二人は机を挟んで並んでいるソファにかけて、対面するように話を始める。
「さて。もう少し聞きたいことがある。俺たち家族はアース・ゼロで皆の行方がわからなくなったわけだが……。正直言って俺は当時の記憶があまりない。アース・ゼロが起こったっていう事実と、いつの間にか首都にいたぐらいだ。メイルはどれくらい覚えてる?」
「わたしは当時、家にいました。気付いたらもうアース・ゼロは起こっていて、たぶん瓦礫の山の中にいた気がします。そこから誰かに助けられたんですけど、その人が誰かは全くわかっていなくて……」
「その時は家があった場所にいたんだろ?助けられたと思ったら首都にいたのか?」
「はい。西地区の路地で倒れていました。誰も近くにはいなかったです」
何とも不思議な話だ。気付いたら知らない場所にいただなんて。助けた人間もアスナーシャ教会や孤児院に預けるわけもなく、ただ路地に放り出すとは。
「教会には誰かいないのか?」
「全員に会ったわけではないので絶対とは言い切れませんが、たぶんいないです……。会えば姉妹の誰かならすぐわかりますし」
「そりゃあそうか。じゃあ本当に生きてるのは俺たち三人だけっぽいな……」
「えっと、たぶんその子って妹ですよね?何て名乗ってるんです?」
「エレス。十二歳だそうだ。この子も最近見つけた。デビッド村にいたよ」
「え?あの狂信的なデビッド村に?なのに、アスナーシャ教会で保護していなかったんです?」
「バケモノって呼ばれて虐められてたよ」
その言葉に息を呑んだメイル。心当たりがあるのか、胸の辺りを抑えていた。胸の奥から来る痛みに耐えながら、鈍痛な表情をしていた。
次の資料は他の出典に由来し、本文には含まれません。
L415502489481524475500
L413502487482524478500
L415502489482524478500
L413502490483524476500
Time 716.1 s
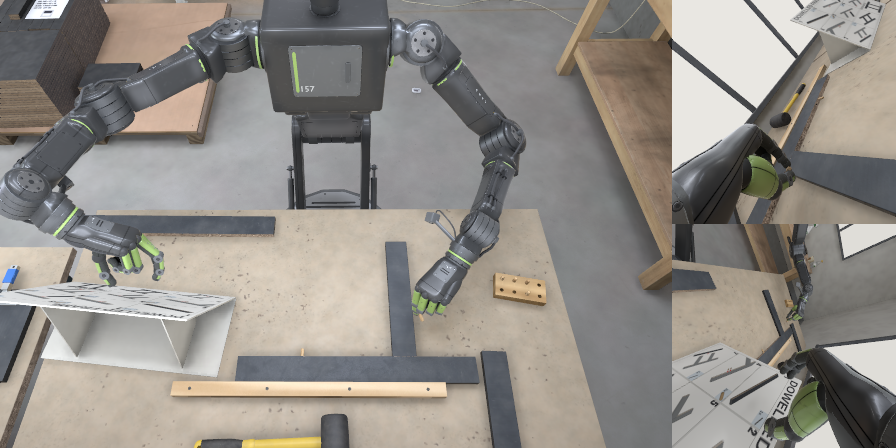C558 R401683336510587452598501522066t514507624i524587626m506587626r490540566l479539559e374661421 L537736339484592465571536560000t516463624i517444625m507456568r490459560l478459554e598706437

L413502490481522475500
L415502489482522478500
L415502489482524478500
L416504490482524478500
そこへ、ノックの音が鳴る。事務員がお茶菓子を持ってきてくれたのだろう。
ジーンが扉を開けると、予想通りトレイにお茶と菓子を乗っけて事務員の女性が待っていた。それは扉の外で受け取って、配膳はジーンがやった。
「とりあえずお茶でも飲んで落ち着け。今はもう、そんなことないから」
「……はい」
カップを持ち、少しずつ口に運ぶ。身体の芯に染みていくように、暖かい何かが隅々まで流れていった。
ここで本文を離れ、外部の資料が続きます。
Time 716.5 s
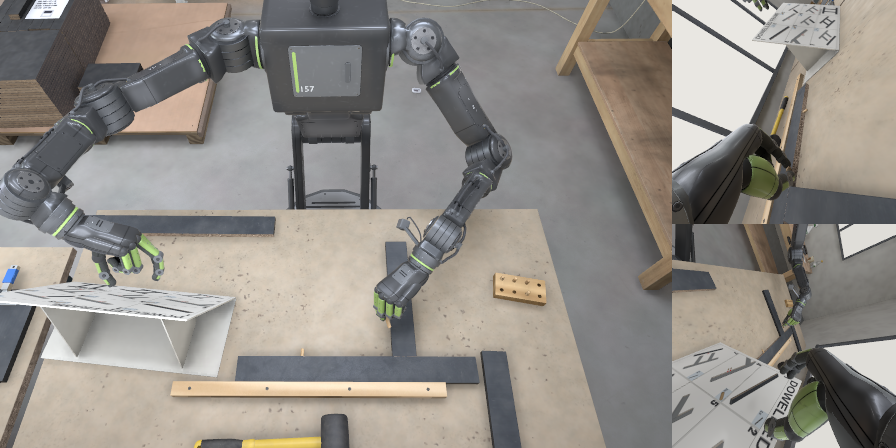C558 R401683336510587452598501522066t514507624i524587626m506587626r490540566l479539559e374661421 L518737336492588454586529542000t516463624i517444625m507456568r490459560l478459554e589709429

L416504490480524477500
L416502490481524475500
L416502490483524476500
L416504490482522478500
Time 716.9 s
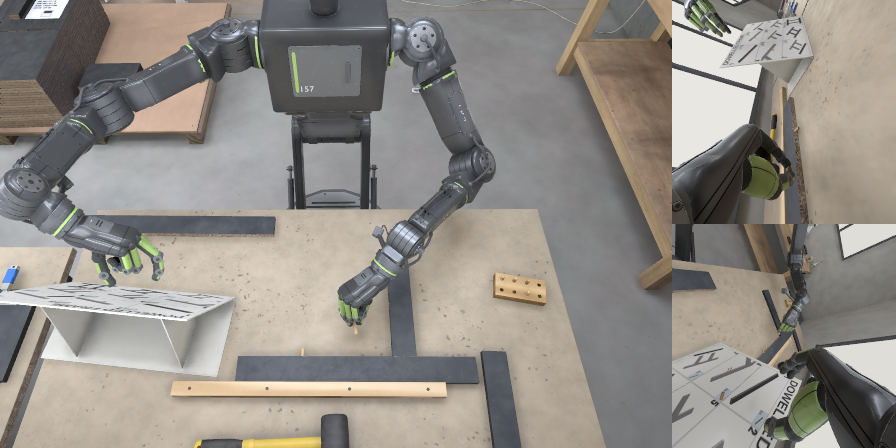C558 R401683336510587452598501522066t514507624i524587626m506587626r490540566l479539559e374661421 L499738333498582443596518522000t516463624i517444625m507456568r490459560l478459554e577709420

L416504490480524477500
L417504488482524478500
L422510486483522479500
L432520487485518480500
「……わたしも、治癒術は人並み以上に使えます。教会や患者さんの皆さんには重宝されていますが、きっとわたしよりも能力が上なら……。どんな重傷でも、一瞬で治せたんです?」
「たぶんな。しかも詠唱も名前もわからず、無詠唱でだ」
「それは……。バケモノって呼ばれてしまうかもしれません。同じ経験があります」
「お前も、辛かったんだな……」
「兄さんや、その子に比べれば恵まれています……!だって、わたしの今までの生活はそこまで酷いものじゃなかった!人並みには、生活できていたんです!それに、今になって兄さんにも会えました……!」
頬を伝う涙。両肩を小刻みに震わせ、嗚咽さえ交じっていた。
一人で寂しい想いをさせてしまったことに変わりはない。だからこそジーンは、ハンカチを取り出してメイルの目元を拭った。
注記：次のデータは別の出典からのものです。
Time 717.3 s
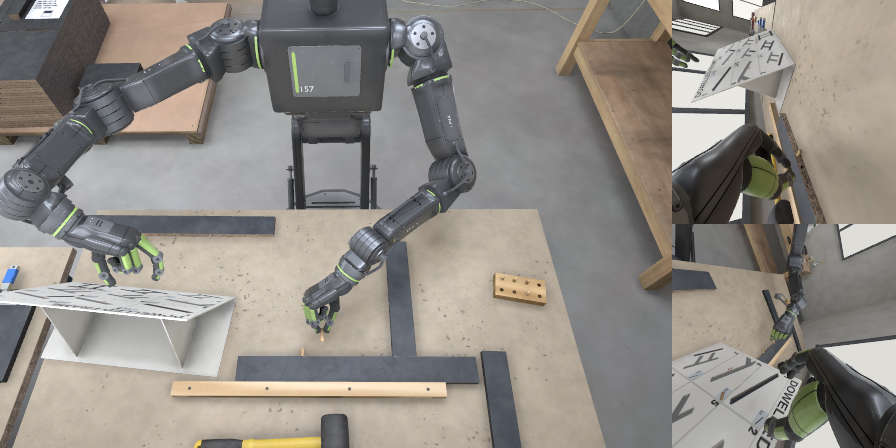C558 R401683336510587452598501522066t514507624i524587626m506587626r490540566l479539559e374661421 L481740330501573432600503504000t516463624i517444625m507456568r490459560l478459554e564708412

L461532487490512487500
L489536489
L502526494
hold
「泣きたければ泣け。それと……見付けてやれなくて、悪かった」
「どう、して……?だって、兄さんは……」
「俺がプルートの外法を使えてもおかしくはないだろ?この世界で、プルート・ヴェルバーに一番近い男だぞ?」
ジーンはハンカチをしまって右手を差し出す。そこへ恐る恐るメイルは手を伸ばし、触れた。
魔導士と神術士。だというのに
「あ……あぁ……」
「だからほら。泣きたいなら胸くらい貸してやる」
「ああああぁぁぁぁ!」
勢いよく、メイルはジーンに飛び込む。それをジーンは優しく包み込んでいた。背中に手を回し、軽く背中を叩いていた。
赤子をあやすように、家族を受け止めるように。
「兄さん……!兄さん‼」
「ここにいるよ」
「うぁ……っ!ヒッ、……
「うん。そう呼ばれるのも久しぶりだ」
それからもしばらく、メイルは泣き続けた。ジーンはただ、そのままメイルの傍にいただけ。それでも二人にとってはかけがえのない時間になったことだろう。